We’ve reached the end of term again, and The Morning Paper will be taking a two week break to recharge my batteries and my paper backlog! We covered a lot of ground over the last few months, and I’ve selected a few highlighted papers/posts at the end of this piece to tide you over until Monday 24th April when The Morning Paper will resume normal service.
I’d like to take this opportunity to thank you all once more for reading! The Morning Paper flies in the face of fashion – I write long-form pieces, and although I try to explain the material as simply as I can, the subject matter invariably makes for dense reading at times. The blog is hosted on a WordPress site using a very basic theme (all the cool kids are on Medium I hear), and the primary distribution mechanism is an email list (how 90’s!). Despite all that, The Morning Paper mailing list passed the 10,000 subscriber mark this last quarter – it’s wonderful to know that there are so many people out there interested in this kind of material. I’d also like to thank all of the researchers whose work I get to cover – you make researching and writing The Morning Paper a joy.
While we’re on the subject of thank yous, I’d also like to say thank you to the team at the ACM who recently worked on a mechanism to provide open access to any paper from the ACM Digital Library that is covered on The Morning Paper.
I always try to select papers that are open access, which often means scrabbling around to try and find a version an author has posted on their personal site. As well as opening up new potential content for the blog (for example, the ACM Computing Surveys), being able to link to ACM DL content should hopefully provide more stable links over time. If you see a link to an ACM DL piece in the blog and you’re not an ACM DL subscriber, please don’t be put off – you should be able to click through and download the pdf. Any difficulties just let me know and I’ll look into it for you.
One last thing before we get to the selections, there are now over 550 paper write-ups on this blog! If you’ve joined recently, that means there is a ton of great research you may have missed out on. Currently the only real way to explore that backlog is browsing through the archives by month. During this Easter break, I’m going to try and get my act together with a tagging scheme so that you can more easily find papers of interest from the backlog.
In TMP publication order, here are a few edited highlights from the first three months of 2017:
- Incremental consistency guarantees for replicated objects – the ‘Correctable’ interface that enables speculative computation on possibly inconsistent results.
- Weld: a common runtime for high performance analytics – up to a 31x speed-up when using multiple data processing frameworks in concert.
- Toward sustainable insights, or why polygamy is bad for you – understanding the dangers of false correlations in data exploration
- Quantifying controversy in social media (and the follow-up, Reducing controversy by connecting opposing views) – alerting you when there might be another side to the story that you’re not currently seeing.
- Beyond the words: predicting user personality from heterogeneous information – building a model of your personality from your social media interactions.
- Making smart contracts smarter – smart contracts in blockchains and some of the perils involved in making them robust
- When DNNs go wrong – adversarial examples and what we can learn from them – reminding us that DNNs still don’t ‘think’ quite the same way that we do.

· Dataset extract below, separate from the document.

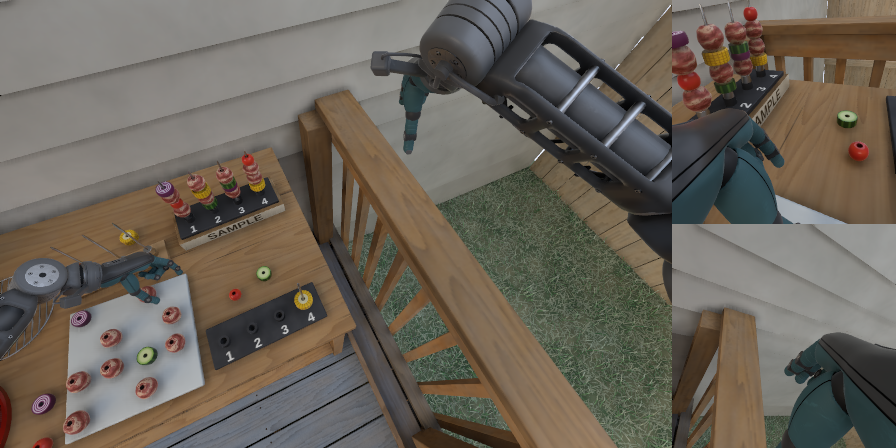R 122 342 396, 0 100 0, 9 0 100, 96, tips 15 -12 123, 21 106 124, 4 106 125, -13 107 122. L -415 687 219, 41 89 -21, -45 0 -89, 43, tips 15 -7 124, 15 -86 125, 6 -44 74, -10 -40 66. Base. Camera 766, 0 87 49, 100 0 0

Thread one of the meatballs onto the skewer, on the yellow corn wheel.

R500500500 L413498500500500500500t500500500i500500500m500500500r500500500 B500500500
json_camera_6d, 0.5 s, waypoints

- HopFS: Scaling hierarchical file system metadata using NewSQL databases – how Spotify improved Hadoop cluster throughput by an order of magnitude.

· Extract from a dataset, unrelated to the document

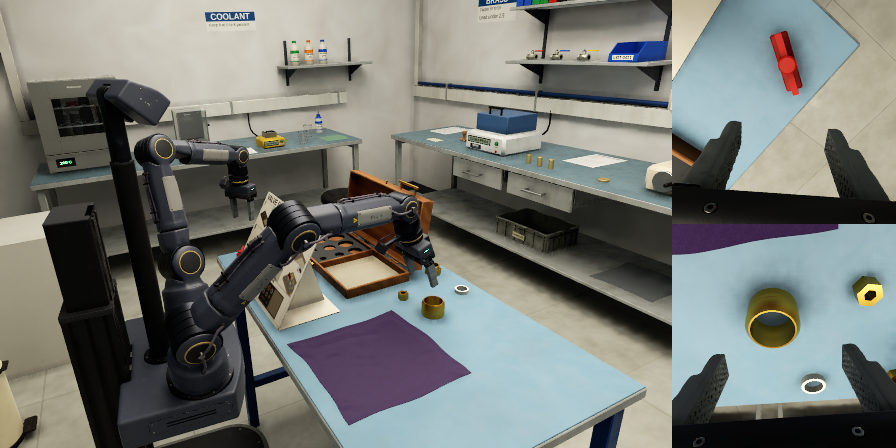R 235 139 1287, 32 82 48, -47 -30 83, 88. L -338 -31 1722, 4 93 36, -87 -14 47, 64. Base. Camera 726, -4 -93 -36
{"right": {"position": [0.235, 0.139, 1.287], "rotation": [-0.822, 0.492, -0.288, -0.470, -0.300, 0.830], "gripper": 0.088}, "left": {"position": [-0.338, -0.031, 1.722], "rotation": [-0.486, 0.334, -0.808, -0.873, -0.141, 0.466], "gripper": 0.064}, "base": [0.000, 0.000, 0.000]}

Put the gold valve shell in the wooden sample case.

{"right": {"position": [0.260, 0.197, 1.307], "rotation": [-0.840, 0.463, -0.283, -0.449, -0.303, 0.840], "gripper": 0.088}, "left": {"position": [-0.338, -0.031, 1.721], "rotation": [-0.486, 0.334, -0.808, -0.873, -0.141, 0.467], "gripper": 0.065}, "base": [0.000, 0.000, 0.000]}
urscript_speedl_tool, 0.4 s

- Thou shalt not depend on me: analysing the use of outdated JavaScript libraries on the web – vulnerable javascript libraries are everywhere, and they’re not getting updated…

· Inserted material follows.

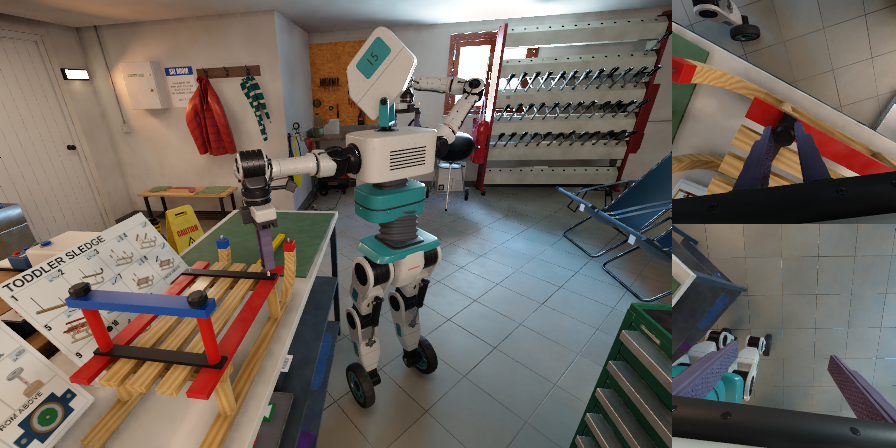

- Redundancy does not imply fault tolerance: analysis of distributed storage reactions to single errors and corruptions – the distributed datastore developer’s nightmare continues…
- Enlightening the I/O path: a holistic approach to application performance – thinking about file system request priorities end-to-end leads to up to 53% higher request throughput and 42x better 99%-ile request latency.
- Application crash consistency and performance with CCFS – stronger consistency and better performance, the file system you’ve been waiting for.
- The curious case of the PDF converter that likes Mozart – rethinking privacy dialogs to great effect.
(Yes ok, I had a bit of trouble choosing this time around, that was rather a long list and it was difficult even getting it down to just those picks!).
Also, don’t forget we started working through the top 100 awesome deep learning papers list, and you can find the first week of posts from that starting here, and the second week here.
See you in a couple of weeks, Adrian.